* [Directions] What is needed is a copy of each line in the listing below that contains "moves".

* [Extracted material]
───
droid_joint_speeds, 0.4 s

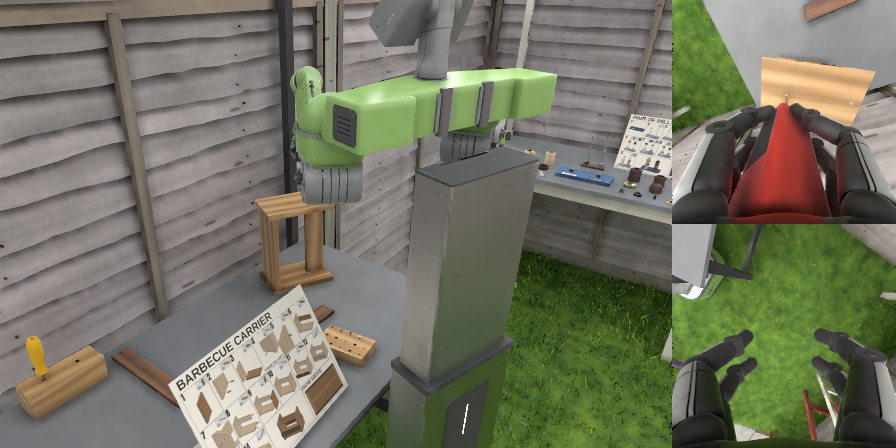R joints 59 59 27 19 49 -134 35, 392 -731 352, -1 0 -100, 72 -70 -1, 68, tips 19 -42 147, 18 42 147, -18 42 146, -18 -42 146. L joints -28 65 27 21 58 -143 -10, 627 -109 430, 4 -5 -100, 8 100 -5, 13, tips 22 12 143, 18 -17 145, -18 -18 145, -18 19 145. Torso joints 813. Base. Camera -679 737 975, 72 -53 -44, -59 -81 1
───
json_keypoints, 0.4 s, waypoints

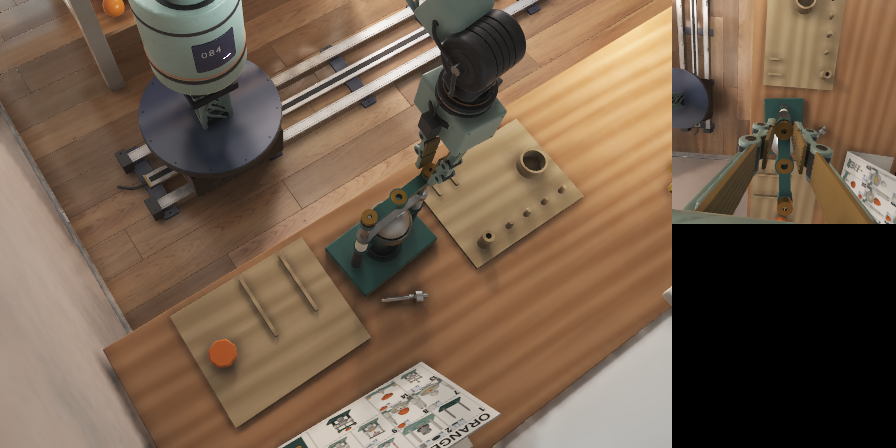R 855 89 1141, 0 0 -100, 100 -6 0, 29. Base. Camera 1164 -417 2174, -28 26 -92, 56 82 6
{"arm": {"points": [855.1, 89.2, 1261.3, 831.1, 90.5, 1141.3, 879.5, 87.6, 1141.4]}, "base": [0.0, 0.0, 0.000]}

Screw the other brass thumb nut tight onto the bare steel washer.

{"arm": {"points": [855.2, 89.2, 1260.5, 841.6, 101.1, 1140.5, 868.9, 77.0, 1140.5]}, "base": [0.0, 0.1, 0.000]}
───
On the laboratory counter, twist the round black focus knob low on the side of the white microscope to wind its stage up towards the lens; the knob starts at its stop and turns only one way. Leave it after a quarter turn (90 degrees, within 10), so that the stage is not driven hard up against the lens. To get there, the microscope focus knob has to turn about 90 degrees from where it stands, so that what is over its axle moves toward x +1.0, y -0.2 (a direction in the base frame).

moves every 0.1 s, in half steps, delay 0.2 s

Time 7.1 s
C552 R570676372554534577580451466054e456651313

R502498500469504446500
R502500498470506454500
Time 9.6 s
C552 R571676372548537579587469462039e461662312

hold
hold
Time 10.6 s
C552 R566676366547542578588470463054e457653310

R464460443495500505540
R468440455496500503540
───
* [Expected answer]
On the laboratory counter, twist the round black focus knob low on the side of the white microscope to wind its stage up towards the lens; the knob starts at its stop and turns only one way. Leave it after a quarter turn (90 degrees, within 10), so that the stage is not driven hard up against the lens. To get there, the microscope focus knob has to turn about 90 degrees from where it stands, so that what is over its axle moves toward x +1.0, y -0.2 (a direction in the base frame).
moves every 0.1 s, in half steps, delay 0.2 s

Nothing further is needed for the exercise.